Why is (ℕ, $\leq$) considered a well ordered set but (ℕ, $\geq$) is not?

Question

I'm taking a discrete mathematics course right now and I can't quite understand what a well ordered set is. From what I do understand, a set is considered to be well ordered if it's a totally ordered set and all non empty subset has a smallest element. So $(ℕ, \leq)$ is considered a well ordered set because it's a totally ordered set and $0$ is the smallest element. Isn't this true for the set $(ℕ, \geq)$ as well? From what I understand, it's a totally ordered set and $0$ would be the smallest element but the notes from the professor says that it's not.

Thanks

(edit : typo)

Answer 1

You're mixing up the terminology. "Smallest" with respect to $\geq$ is the "Largest" with respect to $\leq.$

In other words, saying $(\mathbb{N}, \geq)$ is well-ordered would imply that $\mathbb{N}$ has a largest element with respect to the usual order. Does it?

Answer 2

For $(\mathbb{N},\le )$ and any set $A \subseteq \mathbb{N}$ such that $A \neq \emptyset$, the smallest element $s$ of $A$ satisfies the property that for all $a \in A$, $s \le a$.
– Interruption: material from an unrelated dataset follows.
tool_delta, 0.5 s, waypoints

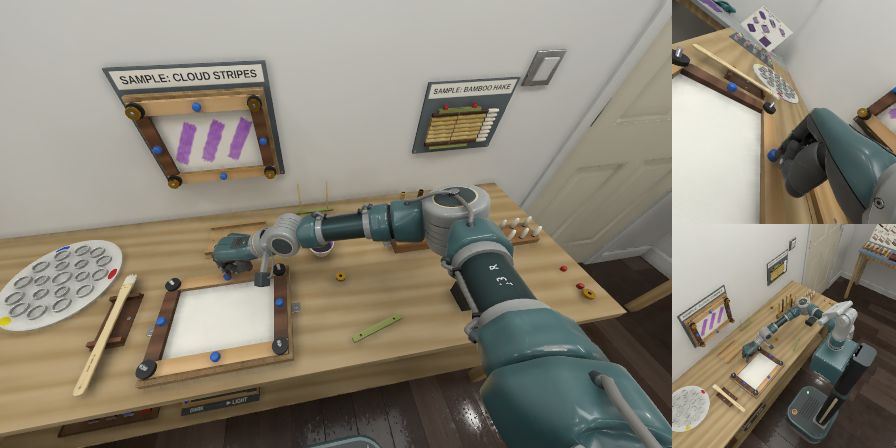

Now, consider $(\mathbb{N}, \ge )$ and any set $B \subseteq \mathbb{N}$ such that $B \neq \emptyset$. The "smallest" element $s$ of $B$ must satisfy the property that for all $b \in B$, $s \ge b$. If $B = \mathbb{N}$, you already know there is no such element $s$.

Answer 3

Note that for a subset $S \subseteq \mathbb N$, the "smallest" element with respect to $\geq$ would mean an element $a$ such that, for all $s \in S$ you have $a \geq s$.

You can convince yourself that any infinite $S \subset \mathbb N$ does not have a smallest element with respect to $\geq$.